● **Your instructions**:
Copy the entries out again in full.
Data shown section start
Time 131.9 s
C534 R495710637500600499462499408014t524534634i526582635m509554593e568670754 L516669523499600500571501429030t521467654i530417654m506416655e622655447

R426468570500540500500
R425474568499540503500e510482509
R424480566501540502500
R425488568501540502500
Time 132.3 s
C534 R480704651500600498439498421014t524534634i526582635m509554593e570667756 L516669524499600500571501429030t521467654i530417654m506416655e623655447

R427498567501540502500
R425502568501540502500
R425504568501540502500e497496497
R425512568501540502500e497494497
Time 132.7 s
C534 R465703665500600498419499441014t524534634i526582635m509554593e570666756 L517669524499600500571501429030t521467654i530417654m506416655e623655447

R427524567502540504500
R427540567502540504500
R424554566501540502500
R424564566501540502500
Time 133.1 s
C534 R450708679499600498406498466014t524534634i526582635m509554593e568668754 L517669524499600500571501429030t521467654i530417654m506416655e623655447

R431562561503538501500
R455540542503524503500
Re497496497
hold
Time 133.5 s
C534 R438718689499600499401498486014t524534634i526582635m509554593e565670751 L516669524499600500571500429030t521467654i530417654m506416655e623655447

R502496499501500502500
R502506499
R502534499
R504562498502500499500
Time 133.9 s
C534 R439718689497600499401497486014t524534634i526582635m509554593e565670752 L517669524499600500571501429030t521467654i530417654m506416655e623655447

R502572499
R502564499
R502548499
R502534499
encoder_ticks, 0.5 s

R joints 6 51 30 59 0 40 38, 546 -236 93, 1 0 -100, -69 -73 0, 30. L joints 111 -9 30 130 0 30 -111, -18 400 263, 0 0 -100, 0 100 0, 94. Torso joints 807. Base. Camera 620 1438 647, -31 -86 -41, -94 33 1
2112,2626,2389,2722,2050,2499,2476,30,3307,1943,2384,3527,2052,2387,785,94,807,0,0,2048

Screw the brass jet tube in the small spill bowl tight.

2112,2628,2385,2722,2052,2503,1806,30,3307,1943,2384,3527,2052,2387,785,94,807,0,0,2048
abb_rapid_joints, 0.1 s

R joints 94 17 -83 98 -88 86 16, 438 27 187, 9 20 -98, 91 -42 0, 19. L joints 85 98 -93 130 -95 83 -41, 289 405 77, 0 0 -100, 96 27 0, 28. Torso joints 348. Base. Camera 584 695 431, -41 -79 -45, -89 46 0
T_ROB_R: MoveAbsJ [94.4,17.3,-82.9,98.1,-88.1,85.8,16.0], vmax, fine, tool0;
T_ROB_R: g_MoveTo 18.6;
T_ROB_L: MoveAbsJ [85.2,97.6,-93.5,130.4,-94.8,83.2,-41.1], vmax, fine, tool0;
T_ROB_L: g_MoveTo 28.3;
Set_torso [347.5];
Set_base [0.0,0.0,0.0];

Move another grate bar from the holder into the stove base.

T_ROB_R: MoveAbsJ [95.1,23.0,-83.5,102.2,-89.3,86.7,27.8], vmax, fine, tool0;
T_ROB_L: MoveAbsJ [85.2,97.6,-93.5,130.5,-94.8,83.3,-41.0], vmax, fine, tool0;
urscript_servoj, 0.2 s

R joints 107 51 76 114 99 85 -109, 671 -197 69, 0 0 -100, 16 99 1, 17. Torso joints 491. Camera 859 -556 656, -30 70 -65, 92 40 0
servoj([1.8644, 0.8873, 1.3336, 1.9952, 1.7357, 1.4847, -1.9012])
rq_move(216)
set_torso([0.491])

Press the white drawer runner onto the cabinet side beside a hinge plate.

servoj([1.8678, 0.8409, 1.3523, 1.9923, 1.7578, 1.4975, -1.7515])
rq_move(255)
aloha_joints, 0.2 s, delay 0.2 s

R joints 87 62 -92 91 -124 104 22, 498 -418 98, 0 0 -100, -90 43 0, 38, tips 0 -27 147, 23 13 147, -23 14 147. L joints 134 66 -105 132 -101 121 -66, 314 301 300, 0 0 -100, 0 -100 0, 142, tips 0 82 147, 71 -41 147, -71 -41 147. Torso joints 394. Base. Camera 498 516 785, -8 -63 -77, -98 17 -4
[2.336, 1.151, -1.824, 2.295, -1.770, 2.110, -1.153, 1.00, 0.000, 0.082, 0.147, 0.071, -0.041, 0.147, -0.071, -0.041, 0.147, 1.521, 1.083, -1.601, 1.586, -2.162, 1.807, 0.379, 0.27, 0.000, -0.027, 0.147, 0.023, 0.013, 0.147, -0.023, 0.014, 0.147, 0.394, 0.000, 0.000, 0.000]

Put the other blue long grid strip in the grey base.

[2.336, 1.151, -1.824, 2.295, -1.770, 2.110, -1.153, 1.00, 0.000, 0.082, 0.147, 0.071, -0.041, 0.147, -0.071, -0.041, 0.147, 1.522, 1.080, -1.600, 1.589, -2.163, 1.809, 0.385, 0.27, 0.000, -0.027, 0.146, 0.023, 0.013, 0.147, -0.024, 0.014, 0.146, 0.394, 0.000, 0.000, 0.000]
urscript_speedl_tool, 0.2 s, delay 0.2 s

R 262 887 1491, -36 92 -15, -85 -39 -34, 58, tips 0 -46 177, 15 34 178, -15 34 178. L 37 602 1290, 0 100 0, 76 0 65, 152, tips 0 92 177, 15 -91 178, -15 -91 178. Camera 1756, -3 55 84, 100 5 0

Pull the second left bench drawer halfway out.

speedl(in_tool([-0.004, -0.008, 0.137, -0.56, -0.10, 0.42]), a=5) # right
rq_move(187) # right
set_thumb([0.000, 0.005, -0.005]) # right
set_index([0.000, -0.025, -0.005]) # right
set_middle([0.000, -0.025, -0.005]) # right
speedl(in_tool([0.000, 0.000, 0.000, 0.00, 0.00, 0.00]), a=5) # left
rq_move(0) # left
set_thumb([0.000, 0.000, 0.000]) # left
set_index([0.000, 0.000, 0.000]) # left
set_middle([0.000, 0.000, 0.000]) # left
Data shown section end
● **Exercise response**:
Time 131.9 s
C534 R495710637500600499462499408014t524534634i526582635m509554593e568670754 L516669523499600500571501429030t521467654i530417654m506416655e622655447

R426468570500540500500
R425474568499540503500e510482509
R424480566501540502500
R425488568501540502500
Time 132.3 s
C534 R480704651500600498439498421014t524534634i526582635m509554593e570667756 L516669524499600500571501429030t521467654i530417654m506416655e623655447

R427498567501540502500
R425502568501540502500
R425504568501540502500e497496497
R425512568501540502500e497494497
Time 132.7 s
C534 R465703665500600498419499441014t524534634i526582635m509554593e570666756 L517669524499600500571501429030t521467654i530417654m506416655e623655447

R427524567502540504500
R427540567502540504500
R424554566501540502500
R424564566501540502500
Time 133.1 s
C534 R450708679499600498406498466014t524534634i526582635m509554593e568668754 L517669524499600500571501429030t521467654i530417654m506416655e623655447

R431562561503538501500
R455540542503524503500
Re497496497
hold
Time 133.5 s
C534 R438718689499600499401498486014t524534634i526582635m509554593e565670751 L516669524499600500571500429030t521467654i530417654m506416655e623655447

R502496499501500502500
R502506499
R502534499
R504562498502500499500
Time 133.9 s
C534 R439718689497600499401497486014t524534634i526582635m509554593e565670752 L517669524499600500571501429030t521467654i530417654m506416655e623655447

R502572499
R502564499
R502548499
R502534499
encoder_ticks, 0.5 s

R joints 6 51 30 59 0 40 38, 546 -236 93, 1 0 -100, -69 -73 0, 30. L joints 111 -9 30 130 0 30 -111, -18 400 263, 0 0 -100, 0 100 0, 94. Torso joints 807. Base. Camera 620 1438 647, -31 -86 -41, -94 33 1
2112,2626,2389,2722,2050,2499,2476,30,3307,1943,2384,3527,2052,2387,785,94,807,0,0,2048

Screw the brass jet tube in the small spill bowl tight.

2112,2628,2385,2722,2052,2503,1806,30,3307,1943,2384,3527,2052,2387,785,94,807,0,0,2048
abb_rapid_joints, 0.1 s

R joints 94 17 -83 98 -88 86 16, 438 27 187, 9 20 -98, 91 -42 0, 19. L joints 85 98 -93 130 -95 83 -41, 289 405 77, 0 0 -100, 96 27 0, 28. Torso joints 348. Base. Camera 584 695 431, -41 -79 -45, -89 46 0
T_ROB_R: MoveAbsJ [94.4,17.3,-82.9,98.1,-88.1,85.8,16.0], vmax, fine, tool0;
T_ROB_R: g_MoveTo 18.6;
T_ROB_L: MoveAbsJ [85.2,97.6,-93.5,130.4,-94.8,83.2,-41.1], vmax, fine, tool0;
T_ROB_L: g_MoveTo 28.3;
Set_torso [347.5];
Set_base [0.0,0.0,0.0];

Move another grate bar from the holder into the stove base.

T_ROB_R: MoveAbsJ [95.1,23.0,-83.5,102.2,-89.3,86.7,27.8], vmax, fine, tool0;
T_ROB_L: MoveAbsJ [85.2,97.6,-93.5,130.5,-94.8,83.3,-41.0], vmax, fine, tool0;
urscript_servoj, 0.2 s

R joints 107 51 76 114 99 85 -109, 671 -197 69, 0 0 -100, 16 99 1, 17. Torso joints 491. Camera 859 -556 656, -30 70 -65, 92 40 0
servoj([1.8644, 0.8873, 1.3336, 1.9952, 1.7357, 1.4847, -1.9012])
rq_move(216)
set_torso([0.491])

Press the white drawer runner onto the cabinet side beside a hinge plate.

servoj([1.8678, 0.8409, 1.3523, 1.9923, 1.7578, 1.4975, -1.7515])
rq_move(255)
aloha_joints, 0.2 s, delay 0.2 s

R joints 87 62 -92 91 -124 104 22, 498 -418 98, 0 0 -100, -90 43 0, 38, tips 0 -27 147, 23 13 147, -23 14 147. L joints 134 66 -105 132 -101 121 -66, 314 301 300, 0 0 -100, 0 -100 0, 142, tips 0 82 147, 71 -41 147, -71 -41 147. Torso joints 394. Base. Camera 498 516 785, -8 -63 -77, -98 17 -4
[2.336, 1.151, -1.824, 2.295, -1.770, 2.110, -1.153, 1.00, 0.000, 0.082, 0.147, 0.071, -0.041, 0.147, -0.071, -0.041, 0.147, 1.521, 1.083, -1.601, 1.586, -2.162, 1.807, 0.379, 0.27, 0.000, -0.027, 0.147, 0.023, 0.013, 0.147, -0.023, 0.014, 0.147, 0.394, 0.000, 0.000, 0.000]

Put the other blue long grid strip in the grey base.

[2.336, 1.151, -1.824, 2.295, -1.770, 2.110, -1.153, 1.00, 0.000, 0.082, 0.147, 0.071, -0.041, 0.147, -0.071, -0.041, 0.147, 1.522, 1.080, -1.600, 1.589, -2.163, 1.809, 0.385, 0.27, 0.000, -0.027, 0.146, 0.023, 0.013, 0.147, -0.024, 0.014, 0.146, 0.394, 0.000, 0.000, 0.000]
urscript_speedl_tool, 0.2 s, delay 0.2 s

R 262 887 1491, -36 92 -15, -85 -39 -34, 58, tips 0 -46 177, 15 34 178, -15 34 178. L 37 602 1290, 0 100 0, 76 0 65, 152, tips 0 92 177, 15 -91 178, -15 -91 178. Camera 1756, -3 55 84, 100 5 0

Pull the second left bench drawer halfway out.

speedl(in_tool([-0.004, -0.008, 0.137, -0.56, -0.10, 0.42]), a=5) # right
rq_move(187) # right
set_thumb([0.000, 0.005, -0.005]) # right
set_index([0.000, -0.025, -0.005]) # right
set_middle([0.000, -0.025, -0.005]) # right
speedl(in_tool([0.000, 0.000, 0.000, 0.00, 0.00, 0.00]), a=5) # left
rq_move(0) # left
set_thumb([0.000, 0.000, 0.000]) # left
set_index([0.000, 0.000, 0.000]) # left
set_middle([0.000, 0.000, 0.000]) # left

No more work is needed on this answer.